Use this question as one calibration data point, not a memorization target. Companies typically rotate their question pools every 2-4 months; the exact wording of a 2024 question may differ from what you encounter today. The underlying pattern, difficulty level, and follow-up depth at ByteDance are the higher-signal extractions to take from this report.
For broader preparation context, the ByteDance interview process typically includes a recruiter screen, one or two technical phone screens, and a 4-5 round on-site loop covering coding, system design (at L4+ levels), and behavioral. Reports tagged on LeakCode show the round-by-round distribution and typical difficulty calibration. To browse questions filtered by round type and seniority, use the company hub linked above.
How To Practice This Type of Question
Solve similar problems on LeetCode under timed conditions (25-35 minutes per medium difficulty). The goal is pattern recognition: recognize the underlying technique (sliding window, two-pointer, BFS, memoized recursion, etc.) within 60-90 seconds of reading. Strong candidates verbalize their hypothesis out loud before coding, then iterate based on feedback. Weak candidates dive into implementation immediately, lose time on the wrong approach, and run out of time for follow-ups.

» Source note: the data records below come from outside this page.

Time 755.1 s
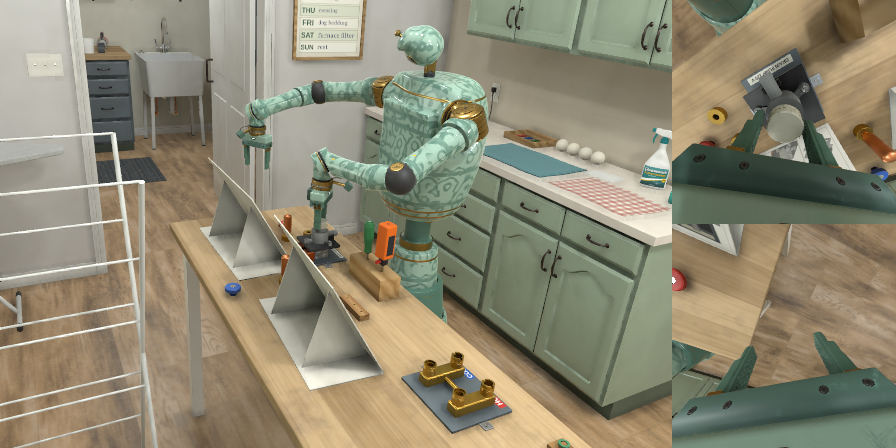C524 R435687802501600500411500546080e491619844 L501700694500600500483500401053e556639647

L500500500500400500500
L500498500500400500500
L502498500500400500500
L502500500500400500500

Companies update their question pools every 2-4 months. The exact wording of any given question may have been retired by the time you interview. Focus your prep on the pattern, not the specific problem. The patterns that appear in ByteDance reports consistently are the ones worth investing in; one-off niche problems are not.
During Your ByteDance Round
Apply the standard interview round template: clarify requirements (2-3 minutes), state your approach out loud and confirm direction with the interviewer (3-5 minutes), code with narration (15-25 minutes), test with concrete examples including edge cases (5 minutes), discuss optimization or trade-offs if time permits (5 minutes). This template is universally accepted across FAANG and adjacent companies; deviating from it produces weaker interviewer feedback signal.
The single most predictive failure mode in ByteDance reports tagged "no hire": not asking clarifying questions. Interviewers are explicitly trained to weight this. Strong candidates ask 3-5 clarifying questions even on problems that look obvious; weak candidates dive into code immediately. The clarifying-question check is often the first signal recorded in the interviewer's written notes.